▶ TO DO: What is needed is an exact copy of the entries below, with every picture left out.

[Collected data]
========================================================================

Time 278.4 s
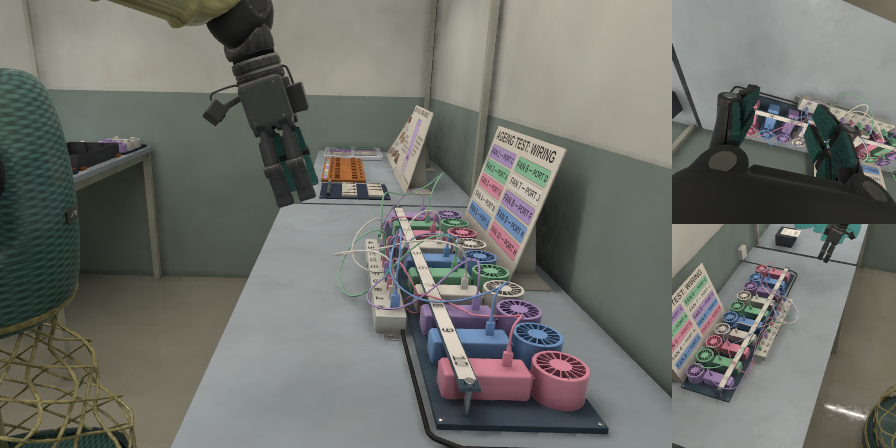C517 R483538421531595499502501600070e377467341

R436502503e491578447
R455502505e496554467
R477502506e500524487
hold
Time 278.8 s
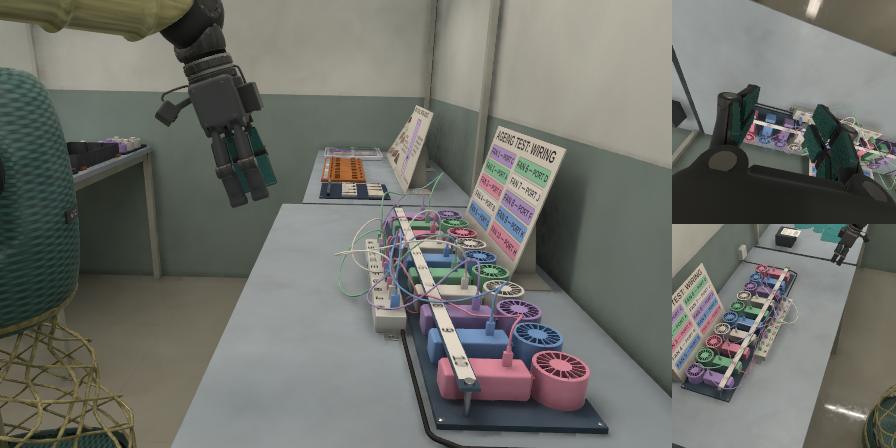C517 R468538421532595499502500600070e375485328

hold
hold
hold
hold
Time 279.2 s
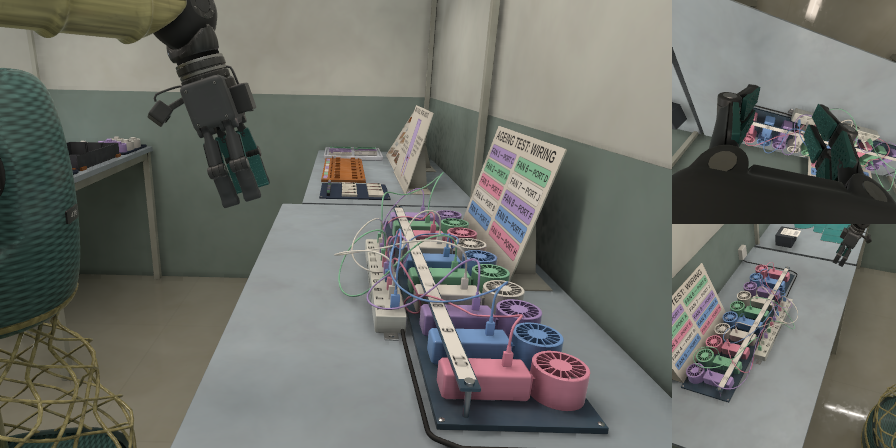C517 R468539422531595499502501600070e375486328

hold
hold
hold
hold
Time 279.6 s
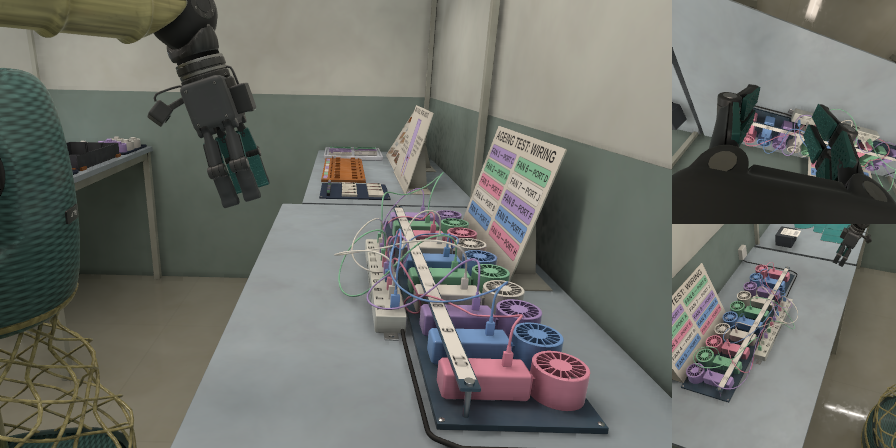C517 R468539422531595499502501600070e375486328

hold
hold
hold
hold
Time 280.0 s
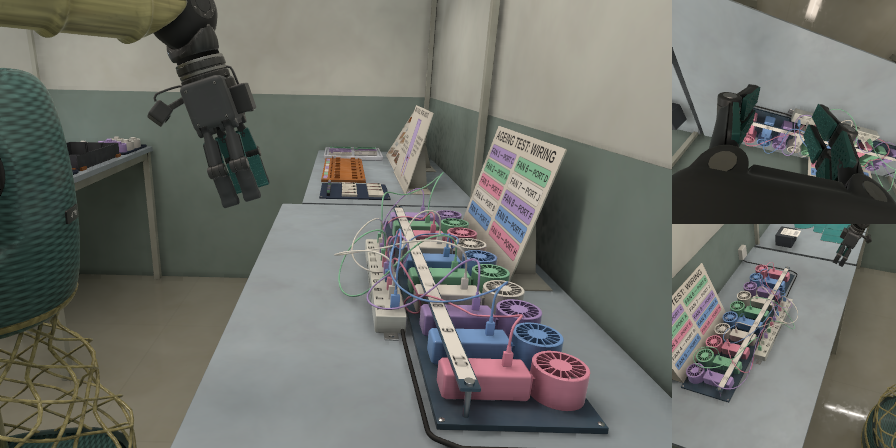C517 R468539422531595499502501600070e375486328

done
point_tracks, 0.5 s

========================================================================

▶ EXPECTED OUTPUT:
Time 278.4 s
C517 R483538421531595499502501600070e377467341

R436502503e491578447
R455502505e496554467
R477502506e500524487
hold
Time 278.8 s
C517 R468538421532595499502500600070e375485328

hold
hold
hold
hold
Time 279.2 s
C517 R468539422531595499502501600070e375486328

hold
hold
hold
hold
Time 279.6 s
C517 R468539422531595499502501600070e375486328

hold
hold
hold
hold
Time 280.0 s
C517 R468539422531595499502501600070e375486328

done
point_tracks, 0.5 s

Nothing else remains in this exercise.